The family continues to have a stake, estimated by one source at about ten million dollars, in the Fremont Group, a private investment company, on whose board of directors sits another former Secretary of State, George Shultz. Much of the family's private banking is handled by Citigroup, which is chaired by former Treasury Secretary Robert Rubin. The family has equity investments with Merrill Lynch and Goldman, Sachs. Among the family's business partners is General Electric. A spokesman for Jack Welch, the chairman of G.E., says that the family threw a party for him in the nineteen-nineties in Saudi Arabia, and that Welch "considers them good business partners." One American diplomat says, "You talk about your global investors, it's them. They own part of Microsoft, Boeing, and who knows what else." Others note that the family has been awarded contracts to help rebuild American military installations, including the Khobar Towers, which were damaged in a terrorist attack that killed nineteen servicemen in 1996.

The family's embrace of the West occurred as many in Arab intellectual circles were recoiling from it.

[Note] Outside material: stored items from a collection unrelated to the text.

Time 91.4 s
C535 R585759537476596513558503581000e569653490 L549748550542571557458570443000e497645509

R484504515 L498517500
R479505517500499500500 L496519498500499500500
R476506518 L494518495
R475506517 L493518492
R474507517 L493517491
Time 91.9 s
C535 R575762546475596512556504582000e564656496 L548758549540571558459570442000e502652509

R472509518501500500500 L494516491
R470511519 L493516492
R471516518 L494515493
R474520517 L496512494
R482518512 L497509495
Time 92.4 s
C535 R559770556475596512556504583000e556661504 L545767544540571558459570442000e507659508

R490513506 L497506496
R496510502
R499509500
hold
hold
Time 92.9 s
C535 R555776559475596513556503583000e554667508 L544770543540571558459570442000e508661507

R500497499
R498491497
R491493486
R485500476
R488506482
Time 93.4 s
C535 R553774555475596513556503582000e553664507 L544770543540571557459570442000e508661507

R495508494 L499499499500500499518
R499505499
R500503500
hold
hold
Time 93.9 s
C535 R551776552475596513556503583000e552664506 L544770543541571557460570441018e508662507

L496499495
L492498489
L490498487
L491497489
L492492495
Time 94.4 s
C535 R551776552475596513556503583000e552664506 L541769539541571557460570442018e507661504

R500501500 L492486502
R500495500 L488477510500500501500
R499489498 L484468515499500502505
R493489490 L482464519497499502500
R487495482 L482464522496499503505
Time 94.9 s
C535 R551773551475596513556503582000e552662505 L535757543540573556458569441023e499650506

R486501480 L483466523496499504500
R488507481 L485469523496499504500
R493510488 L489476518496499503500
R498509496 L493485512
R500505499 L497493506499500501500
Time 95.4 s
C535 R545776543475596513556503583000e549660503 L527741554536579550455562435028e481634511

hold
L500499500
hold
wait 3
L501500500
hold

Yossef Bodansky, in his biography of bin Laden, writes that the sudden increase in wealth among the Saudi élite, and the concomitant exposure to the West, "led to confusion and a largely unresolved identity crisis resulting in radicalism and eruptions of violence." Osama, who was born in 1957 and was raised largely in the seaport of Jidda, would have been bombarded by anti-Western material from Egypt, which, by 1977, when Anwar Sadat was making a separate peace with Israel, had become a center of radical dissent. In Saudi Arabia, meanwhile, King Faisal was assassinated, in 1975, by a worldly nephew, an act that further stoked suspicions of the West. Bin Laden has cast himself as a messianic religious authority, but his degrees are in civil engineering and economics. Several sources close to the family hint that Osama had wanted to play a major role in the company after college but was marginalized by other brothers, either because he lacked business skills, as one source contends, or because he tried to mount an unsuccessful takeover from his elder brothers. "He started picking fights in the family business having to do with management control," an American friend of the family said. Either way, bin Laden was not welcomed at the helm of the Saudi Binladin Group.

In early 1979, as he was finishing college, the Islamic revolution in Iran overthrew the Shah; the following November, the radical movement swept into Saudi Arabia itself, with the takeover of the Grand Mosque in Mecca by armed Islamic extremists. (It has been reported that one of Osama's half brothers was arrested as a sympathizer of the takeover but was later exonerated.) The Soviet invasion of Afghanistan that same year gave Osama new direction and purpose. On the advice of the royal family, he threw himself into providing financial, organizational, and engineering aid to the mujahideen, who were also heavily funded by the United States. In 1989, he returned home to Saudi Arabia a hero. But, in 1990, when American troops came to the aid of Saudi Arabia, after Iraq invaded Kuwait, bin Laden turned against the throne for inviting infidels into the Islamic holy land. He had hoped to persuade the Saudi government to let him organize a Pan-Arab force, as he had in Afghanistan. But, in an interview with "Frontline," Prince Bandar, the Saudi Ambassador to the United States, said that when he first met bin Laden, in the nineteen-eighties, "I thought he couldn't lead eight ducks across the street."

When bin Laden turned against the United States, his fortune was still interwoven with the family's, which was invested in many American businesses. "It's not as cynical as it sounds," Jack Blum, a former special counsel to the Senate Foreign Relations Committee, said. "I've met some of the bin Ladens. They're quite nice. You'd have no problem at dinner with them. They are themselves conflicted. They are a contradiction. If you tried to peer into their souls, you'd see two of them."